India’s manufacturing sector continued to grow in April with the HSBC manufacturing PMI gauge coming in at 51.3.
While down on the 52.1 level of March, it was the 18th consecutive month that activity among Indian factories has expanded.
As was the case with the headline figure new order growth continued to expand, albeit at a slower pace than what was seen in March, with an unchanged reading for new export orders helping to partially offset a slowdown in total order growth. Interestingly, companies reported greater “greater inflows of new business from key export clients, but in particular from those operating in Asia”.
Elsewhere firms reported that jobs were lost rather than created – something that has only occurred twice in the past 12 months – while order backlogs were largely unchanged.
In a sign that inflationary pressures remain contained, input prices rose fractionally and at a slower pace than seen in March.

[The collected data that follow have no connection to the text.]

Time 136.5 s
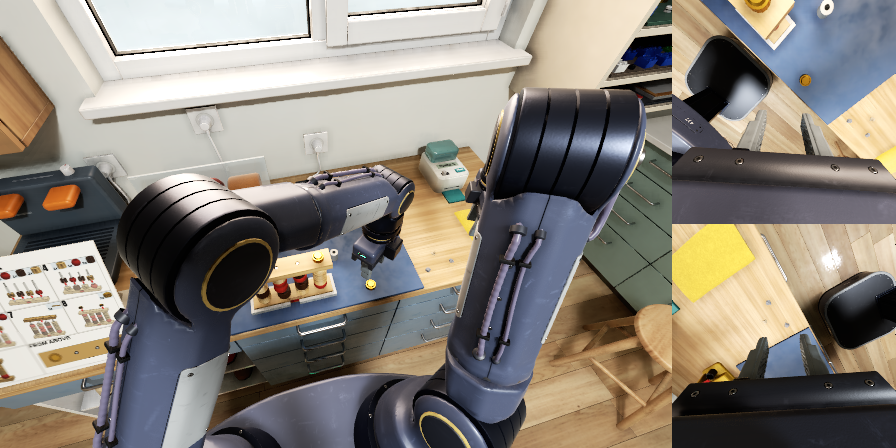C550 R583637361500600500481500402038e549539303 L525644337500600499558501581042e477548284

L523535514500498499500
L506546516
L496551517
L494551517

Markit’s Pollyanna De Lima said:
Despite recording softer rates of expansion, the Indian manufacturing sector held its ground in April, benefiting from ongoing improvements in operating conditions. A highlight of the latest survey was the strong external market, with the rise in new export business remaining solid. However, we are yet to see growth lead to meaningful job creation, as the index measuring employment has shown little change to staff numbers since the beginning of 2014.

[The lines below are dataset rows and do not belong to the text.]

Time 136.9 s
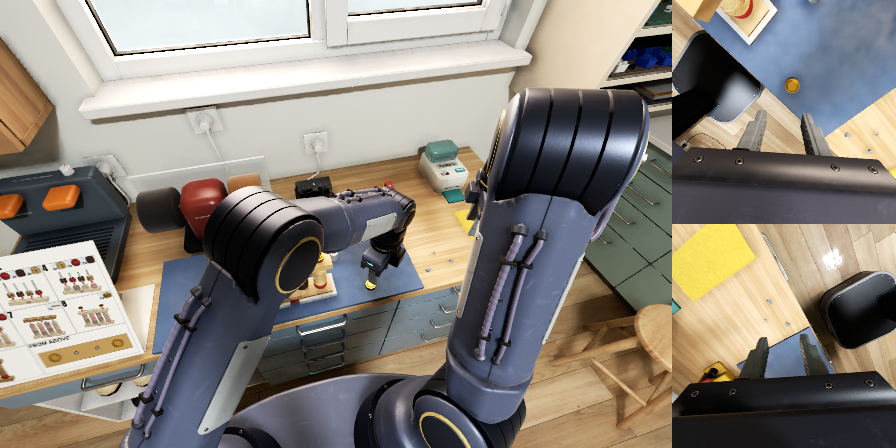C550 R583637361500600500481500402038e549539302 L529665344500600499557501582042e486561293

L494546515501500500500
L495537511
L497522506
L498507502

On the price front, tariffs fell for the first time since May 2013, as firms responded to weaker cost inflation. Even with the slower pace of expansion, the goods-producing sector is on course to provide a boost to the overall economy in the upcoming quarter.
Although factory activity expanded at a slightly slower pace than seen in March the reading – on balance – is far more optimistic than that for China which recorded a contraction in factory activity in April.